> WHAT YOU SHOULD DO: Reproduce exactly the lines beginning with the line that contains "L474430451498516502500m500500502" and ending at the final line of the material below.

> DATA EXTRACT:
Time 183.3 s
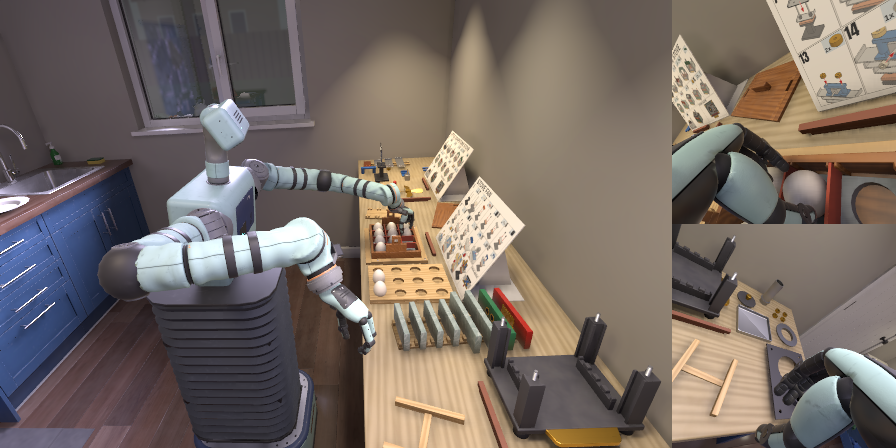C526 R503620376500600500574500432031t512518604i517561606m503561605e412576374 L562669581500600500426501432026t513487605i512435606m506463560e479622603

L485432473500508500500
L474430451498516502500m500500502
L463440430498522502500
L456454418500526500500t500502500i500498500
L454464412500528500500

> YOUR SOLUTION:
L474430451498516502500m500500502
L463440430498522502500
L456454418500526500500t500502500i500498500
L454464412500528500500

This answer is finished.